CHARLOTTE SOMETIMES: LACRIME E SANGUE

A vent'anni di distanza dal suo precedente lavoro "Charlotte Forever", nata dalla mente geniale di un Serge Gainsbourg in piena creatività schizofrenica, Charlotte Gainsbourg si concede il bis, d'altronde anche Peter Gabriel ci ha impiegato dieci anni per dare il seguito di "Us". In tutta quella parentesi temporale che divide il primo album dal secondo Charlotte si è trasformata: è diventata una donna, un'attrice. Stupenda nella sua esile ed elegante silhouette con un viso che ricorda una Patti Smith più femminile e sensuale, Charlotte ha le carte in regola per divenire un sex symbol.

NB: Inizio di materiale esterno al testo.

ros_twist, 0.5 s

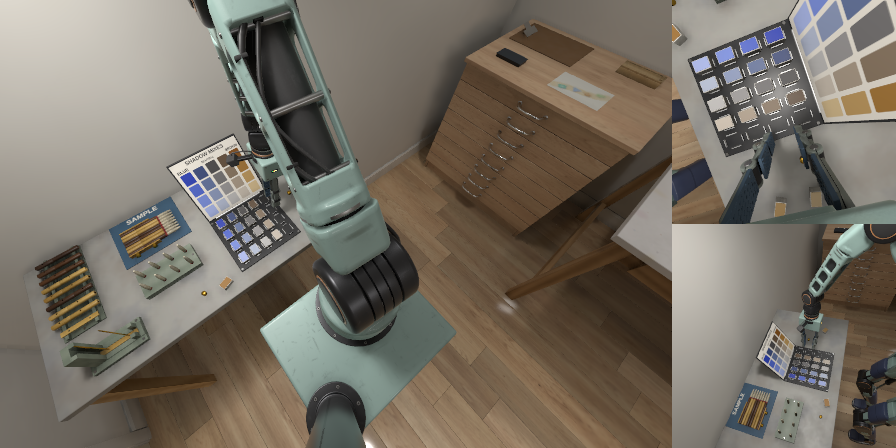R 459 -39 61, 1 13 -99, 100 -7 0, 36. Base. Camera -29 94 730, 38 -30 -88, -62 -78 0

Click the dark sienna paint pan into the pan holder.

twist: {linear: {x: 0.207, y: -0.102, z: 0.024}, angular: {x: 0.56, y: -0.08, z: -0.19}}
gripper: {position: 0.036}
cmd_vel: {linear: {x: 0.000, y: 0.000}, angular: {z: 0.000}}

Ed ecco che in questo nuovo capitolo discografico la Gainsbourg s'improvvisa una chanteuse francese di gran classe, accompagnata da un tripudio di ospiti con i lustri e le stelline (Nigel Goldrich, gli Air, Jarvis Cocker). L'attesa si faceva strepitante e ricca di fascino. Quell'oggetto misterioso chiamato "5:55" continuava ad attirare la mia attenzione, sin dalla sua uscita, ma solo pochi giorni fa lo comprai a scatola chiusa, attratto più che altro da una copertina molto sensuale e dal prezzo stracciato. Mal che vada...

L'atmosfera iniziale è già deviante: quelle due pecore nere "5:55" e "AF605107" poste in apertura, una dietro all'altra straniscono perchè sembrano copie carbone degli Air. Non c'è il ben che minimo arrangiamento o un passaggio sonoro che possa invitarti a dire "Ah Beh! Questa è Charlotte Gainsbourg! Lo si capisce subito!". Non sono male ma stancano, con i loro paesaggi lunari, le melodie oriniche e plananti, il pianoforte tanto per condire. La voce delicata della miss si libra come una nipote di Carla Bruni, ma molto più intonata e a suo agio.

Quando pensi che poi il disco possa decollare verso arrangiamenti diversi, ti sbagli: "The Operator" è l'ennesima parata elettro-orinica del duo elettronico francese. A Charlotte piace tanto miagolare. Accarezza, affascina, seduce, ma non molla, non osa, non si libera.
L'unico momento di fosforo è dato dalla stupefacente "The Song That We Sing", una bella e semplice ballata tra acustica ed elettronica glitch. I testi, poeticissimi fanno venire quasi le lacrime (da leggere la notevole ode al neo della bellezza di "Beauty Mark"), ma le melodie sono così ripetitive e anonime da mettere quasi il sorriso.

"5.55" scorre leggero e carezzevole, movimentato solo da poche velocizzazioni ritmiche... mi addormento, risvegliato solo sul finale da due bei pezzi davvero sensuali, ma anche originali come "Everything I cannot see", con il pianoforte in primo piano e "Morning Song", l'unica canzone scritta interamente dalla bella Gainsbourg.

Carezzevole, appassionante, struggente ma anche ripetitivo e anonimo: resta la copertina da mettere in primo piano sulla libreria di dischi in camera mia.
E io che mi aspettavo una nuova "Lemon Incest"...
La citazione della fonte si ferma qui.